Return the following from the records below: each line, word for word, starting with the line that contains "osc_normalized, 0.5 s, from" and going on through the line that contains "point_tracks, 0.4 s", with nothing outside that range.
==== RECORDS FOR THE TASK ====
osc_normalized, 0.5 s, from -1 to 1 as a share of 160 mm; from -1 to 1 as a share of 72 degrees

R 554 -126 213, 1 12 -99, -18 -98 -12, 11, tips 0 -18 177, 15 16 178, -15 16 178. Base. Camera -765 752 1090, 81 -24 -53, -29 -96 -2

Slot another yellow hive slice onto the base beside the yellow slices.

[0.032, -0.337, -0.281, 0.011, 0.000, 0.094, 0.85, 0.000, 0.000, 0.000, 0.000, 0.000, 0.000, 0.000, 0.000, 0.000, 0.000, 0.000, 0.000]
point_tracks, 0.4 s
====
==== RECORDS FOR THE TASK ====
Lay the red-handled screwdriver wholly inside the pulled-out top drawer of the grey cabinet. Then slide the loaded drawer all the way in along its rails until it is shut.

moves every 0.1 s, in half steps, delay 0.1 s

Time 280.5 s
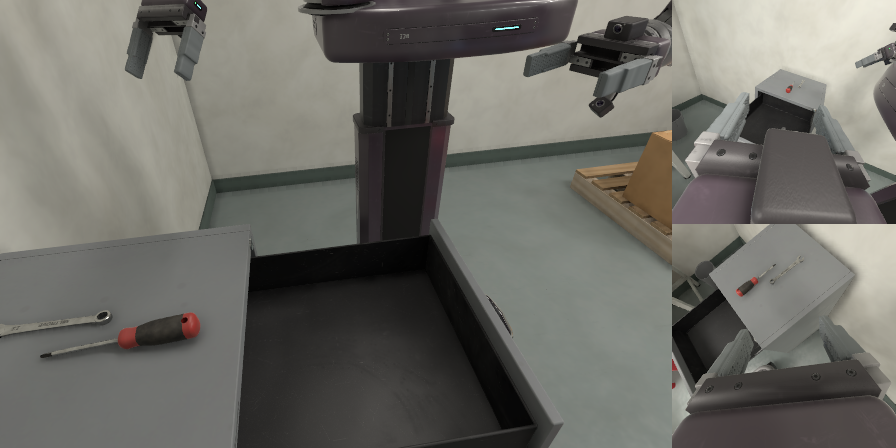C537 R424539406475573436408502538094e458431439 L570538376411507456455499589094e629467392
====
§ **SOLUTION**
osc_normalized, 0.5 s, from -1 to 1 as a share of 160 mm; from -1 to 1 as a share of 72 degrees

R 554 -126 213, 1 12 -99, -18 -98 -12, 11, tips 0 -18 177, 15 16 178, -15 16 178. Base. Camera -765 752 1090, 81 -24 -53, -29 -96 -2

Slot another yellow hive slice onto the base beside the yellow slices.

[0.032, -0.337, -0.281, 0.011, 0.000, 0.094, 0.85, 0.000, 0.000, 0.000, 0.000, 0.000, 0.000, 0.000, 0.000, 0.000, 0.000, 0.000, 0.000]
point_tracks, 0.4 s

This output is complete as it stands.